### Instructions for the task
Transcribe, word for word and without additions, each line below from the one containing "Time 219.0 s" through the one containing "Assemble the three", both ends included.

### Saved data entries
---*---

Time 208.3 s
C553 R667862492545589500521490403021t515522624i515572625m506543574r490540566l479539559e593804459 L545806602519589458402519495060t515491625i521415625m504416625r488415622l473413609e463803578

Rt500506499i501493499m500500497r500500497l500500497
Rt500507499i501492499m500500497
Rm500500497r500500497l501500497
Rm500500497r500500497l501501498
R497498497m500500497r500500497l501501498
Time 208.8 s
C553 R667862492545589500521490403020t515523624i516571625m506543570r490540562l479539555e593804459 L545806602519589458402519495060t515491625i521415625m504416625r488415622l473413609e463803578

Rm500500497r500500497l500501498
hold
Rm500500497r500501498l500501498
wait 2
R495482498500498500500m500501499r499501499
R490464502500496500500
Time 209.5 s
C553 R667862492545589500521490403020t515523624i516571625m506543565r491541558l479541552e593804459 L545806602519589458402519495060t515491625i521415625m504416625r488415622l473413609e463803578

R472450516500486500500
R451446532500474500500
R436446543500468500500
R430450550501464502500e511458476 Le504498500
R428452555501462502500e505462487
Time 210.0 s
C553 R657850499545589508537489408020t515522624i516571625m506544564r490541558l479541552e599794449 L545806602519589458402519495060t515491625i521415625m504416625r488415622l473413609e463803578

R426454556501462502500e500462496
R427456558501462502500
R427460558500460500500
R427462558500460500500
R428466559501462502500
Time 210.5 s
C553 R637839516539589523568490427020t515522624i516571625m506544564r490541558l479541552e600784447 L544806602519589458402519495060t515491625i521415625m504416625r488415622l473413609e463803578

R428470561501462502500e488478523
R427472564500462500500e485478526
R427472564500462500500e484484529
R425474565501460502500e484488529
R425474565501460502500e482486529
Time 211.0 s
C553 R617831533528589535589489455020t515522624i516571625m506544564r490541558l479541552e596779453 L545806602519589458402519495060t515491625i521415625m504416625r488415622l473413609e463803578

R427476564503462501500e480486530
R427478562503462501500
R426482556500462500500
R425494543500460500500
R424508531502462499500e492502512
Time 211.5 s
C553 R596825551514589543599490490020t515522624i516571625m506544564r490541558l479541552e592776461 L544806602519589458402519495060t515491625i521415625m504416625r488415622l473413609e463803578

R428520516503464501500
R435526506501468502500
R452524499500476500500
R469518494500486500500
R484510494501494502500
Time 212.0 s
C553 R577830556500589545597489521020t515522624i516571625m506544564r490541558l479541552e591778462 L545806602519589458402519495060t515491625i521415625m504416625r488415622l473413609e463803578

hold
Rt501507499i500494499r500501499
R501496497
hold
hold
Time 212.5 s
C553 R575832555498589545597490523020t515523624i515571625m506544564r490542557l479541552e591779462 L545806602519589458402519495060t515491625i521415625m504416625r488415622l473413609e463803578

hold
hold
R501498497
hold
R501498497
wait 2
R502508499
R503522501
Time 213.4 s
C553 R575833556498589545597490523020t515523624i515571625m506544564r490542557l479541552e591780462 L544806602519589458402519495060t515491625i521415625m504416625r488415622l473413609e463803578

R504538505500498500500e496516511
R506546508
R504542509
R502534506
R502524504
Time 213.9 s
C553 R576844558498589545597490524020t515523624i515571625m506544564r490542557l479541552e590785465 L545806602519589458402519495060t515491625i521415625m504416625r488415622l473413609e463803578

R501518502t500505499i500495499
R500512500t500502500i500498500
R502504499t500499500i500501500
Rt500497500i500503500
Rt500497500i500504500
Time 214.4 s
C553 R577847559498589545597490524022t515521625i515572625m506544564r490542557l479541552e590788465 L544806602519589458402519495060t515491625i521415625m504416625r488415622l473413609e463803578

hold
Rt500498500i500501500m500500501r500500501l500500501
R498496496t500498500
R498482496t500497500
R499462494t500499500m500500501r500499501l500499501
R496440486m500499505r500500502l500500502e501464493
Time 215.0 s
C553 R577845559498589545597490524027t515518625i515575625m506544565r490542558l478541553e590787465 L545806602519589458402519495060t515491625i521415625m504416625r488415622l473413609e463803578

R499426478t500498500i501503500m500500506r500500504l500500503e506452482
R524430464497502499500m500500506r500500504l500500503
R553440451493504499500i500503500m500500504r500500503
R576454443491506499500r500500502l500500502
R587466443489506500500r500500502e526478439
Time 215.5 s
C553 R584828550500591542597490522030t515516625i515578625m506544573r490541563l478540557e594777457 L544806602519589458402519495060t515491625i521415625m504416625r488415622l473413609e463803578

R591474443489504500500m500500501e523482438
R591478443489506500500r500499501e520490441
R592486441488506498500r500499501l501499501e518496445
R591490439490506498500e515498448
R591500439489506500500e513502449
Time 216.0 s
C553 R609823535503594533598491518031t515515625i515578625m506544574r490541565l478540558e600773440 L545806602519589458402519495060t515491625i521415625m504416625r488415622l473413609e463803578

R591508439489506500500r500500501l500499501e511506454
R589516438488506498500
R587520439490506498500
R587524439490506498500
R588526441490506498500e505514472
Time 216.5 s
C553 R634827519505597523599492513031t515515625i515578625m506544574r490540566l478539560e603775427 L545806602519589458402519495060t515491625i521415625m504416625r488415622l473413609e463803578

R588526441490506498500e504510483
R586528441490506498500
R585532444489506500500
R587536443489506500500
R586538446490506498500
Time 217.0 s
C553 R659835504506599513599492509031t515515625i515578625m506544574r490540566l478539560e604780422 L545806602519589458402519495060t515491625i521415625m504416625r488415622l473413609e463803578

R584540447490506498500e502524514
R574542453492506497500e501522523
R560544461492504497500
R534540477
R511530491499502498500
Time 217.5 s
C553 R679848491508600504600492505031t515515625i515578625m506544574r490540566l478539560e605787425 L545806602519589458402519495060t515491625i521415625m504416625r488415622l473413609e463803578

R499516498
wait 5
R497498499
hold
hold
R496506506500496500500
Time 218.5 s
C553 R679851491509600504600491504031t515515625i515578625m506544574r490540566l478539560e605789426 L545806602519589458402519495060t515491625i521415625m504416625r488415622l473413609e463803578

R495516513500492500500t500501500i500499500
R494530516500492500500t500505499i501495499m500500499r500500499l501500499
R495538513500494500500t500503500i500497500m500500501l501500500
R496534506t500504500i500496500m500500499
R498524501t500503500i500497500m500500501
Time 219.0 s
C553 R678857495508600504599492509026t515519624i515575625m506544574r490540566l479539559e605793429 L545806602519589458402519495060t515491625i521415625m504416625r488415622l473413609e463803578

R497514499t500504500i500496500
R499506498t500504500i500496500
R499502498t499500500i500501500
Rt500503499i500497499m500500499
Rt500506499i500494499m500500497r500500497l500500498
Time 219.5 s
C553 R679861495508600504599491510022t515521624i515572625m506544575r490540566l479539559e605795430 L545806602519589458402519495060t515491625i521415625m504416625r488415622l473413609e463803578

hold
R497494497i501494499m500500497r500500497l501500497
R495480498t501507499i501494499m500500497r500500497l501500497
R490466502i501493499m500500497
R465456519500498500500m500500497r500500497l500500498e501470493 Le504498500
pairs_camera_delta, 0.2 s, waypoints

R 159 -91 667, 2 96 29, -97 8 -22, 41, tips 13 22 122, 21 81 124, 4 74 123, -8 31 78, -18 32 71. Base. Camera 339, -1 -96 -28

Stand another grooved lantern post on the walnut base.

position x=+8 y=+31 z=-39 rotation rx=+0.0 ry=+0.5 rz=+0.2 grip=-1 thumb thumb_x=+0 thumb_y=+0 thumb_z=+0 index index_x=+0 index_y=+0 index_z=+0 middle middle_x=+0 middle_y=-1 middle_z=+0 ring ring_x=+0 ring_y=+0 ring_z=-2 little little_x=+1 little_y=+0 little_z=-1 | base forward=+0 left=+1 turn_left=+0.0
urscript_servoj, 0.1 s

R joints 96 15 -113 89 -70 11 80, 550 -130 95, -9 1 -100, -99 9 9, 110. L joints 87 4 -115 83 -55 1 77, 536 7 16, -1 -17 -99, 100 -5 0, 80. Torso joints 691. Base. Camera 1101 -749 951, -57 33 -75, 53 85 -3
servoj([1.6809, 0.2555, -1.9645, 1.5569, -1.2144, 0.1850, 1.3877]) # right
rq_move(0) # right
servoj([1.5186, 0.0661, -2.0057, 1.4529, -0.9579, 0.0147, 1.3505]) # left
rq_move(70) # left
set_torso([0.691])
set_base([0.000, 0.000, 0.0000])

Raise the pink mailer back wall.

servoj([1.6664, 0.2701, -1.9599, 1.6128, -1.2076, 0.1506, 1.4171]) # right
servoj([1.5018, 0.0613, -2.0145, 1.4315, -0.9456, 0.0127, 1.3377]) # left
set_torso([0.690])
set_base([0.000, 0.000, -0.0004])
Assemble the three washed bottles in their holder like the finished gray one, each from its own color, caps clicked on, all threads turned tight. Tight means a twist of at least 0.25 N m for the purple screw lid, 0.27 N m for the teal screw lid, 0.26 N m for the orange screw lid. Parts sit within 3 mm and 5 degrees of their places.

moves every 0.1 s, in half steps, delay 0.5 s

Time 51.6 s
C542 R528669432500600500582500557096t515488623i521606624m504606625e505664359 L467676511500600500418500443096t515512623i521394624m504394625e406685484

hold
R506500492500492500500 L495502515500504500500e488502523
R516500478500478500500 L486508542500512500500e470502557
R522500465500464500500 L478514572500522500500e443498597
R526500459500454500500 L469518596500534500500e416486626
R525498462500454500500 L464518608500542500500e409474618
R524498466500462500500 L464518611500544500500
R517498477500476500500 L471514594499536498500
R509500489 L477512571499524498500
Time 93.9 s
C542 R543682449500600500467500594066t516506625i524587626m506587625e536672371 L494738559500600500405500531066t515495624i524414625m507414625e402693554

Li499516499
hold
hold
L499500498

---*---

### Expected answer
Time 219.0 s
C553 R678857495508600504599492509026t515519624i515575625m506544574r490540566l479539559e605793429 L545806602519589458402519495060t515491625i521415625m504416625r488415622l473413609e463803578

R497514499t500504500i500496500
R499506498t500504500i500496500
R499502498t499500500i500501500
Rt500503499i500497499m500500499
Rt500506499i500494499m500500497r500500497l500500498
Time 219.5 s
C553 R679861495508600504599491510022t515521624i515572625m506544575r490540566l479539559e605795430 L545806602519589458402519495060t515491625i521415625m504416625r488415622l473413609e463803578

hold
R497494497i501494499m500500497r500500497l501500497
R495480498t501507499i501494499m500500497r500500497l501500497
R490466502i501493499m500500497
R465456519500498500500m500500497r500500497l500500498e501470493 Le504498500
pairs_camera_delta, 0.2 s, waypoints

R 159 -91 667, 2 96 29, -97 8 -22, 41, tips 13 22 122, 21 81 124, 4 74 123, -8 31 78, -18 32 71. Base. Camera 339, -1 -96 -28

Stand another grooved lantern post on the walnut base.

position x=+8 y=+31 z=-39 rotation rx=+0.0 ry=+0.5 rz=+0.2 grip=-1 thumb thumb_x=+0 thumb_y=+0 thumb_z=+0 index index_x=+0 index_y=+0 index_z=+0 middle middle_x=+0 middle_y=-1 middle_z=+0 ring ring_x=+0 ring_y=+0 ring_z=-2 little little_x=+1 little_y=+0 little_z=-1 | base forward=+0 left=+1 turn_left=+0.0
urscript_servoj, 0.1 s

R joints 96 15 -113 89 -70 11 80, 550 -130 95, -9 1 -100, -99 9 9, 110. L joints 87 4 -115 83 -55 1 77, 536 7 16, -1 -17 -99, 100 -5 0, 80. Torso joints 691. Base. Camera 1101 -749 951, -57 33 -75, 53 85 -3
servoj([1.6809, 0.2555, -1.9645, 1.5569, -1.2144, 0.1850, 1.3877]) # right
rq_move(0) # right
servoj([1.5186, 0.0661, -2.0057, 1.4529, -0.9579, 0.0147, 1.3505]) # left
rq_move(70) # left
set_torso([0.691])
set_base([0.000, 0.000, 0.0000])

Raise the pink mailer back wall.

servoj([1.6664, 0.2701, -1.9599, 1.6128, -1.2076, 0.1506, 1.4171]) # right
servoj([1.5018, 0.0613, -2.0145, 1.4315, -0.9456, 0.0127, 1.3377]) # left
set_torso([0.690])
set_base([0.000, 0.000, -0.0004])
Assemble the three washed bottles in their holder like the finished gray one, each from its own color, caps clicked on, all threads turned tight. Tight means a twist of at least 0.25 N m for the purple screw lid, 0.27 N m for the teal screw lid, 0.26 N m for the orange screw lid. Parts sit within 3 mm and 5 degrees of their places.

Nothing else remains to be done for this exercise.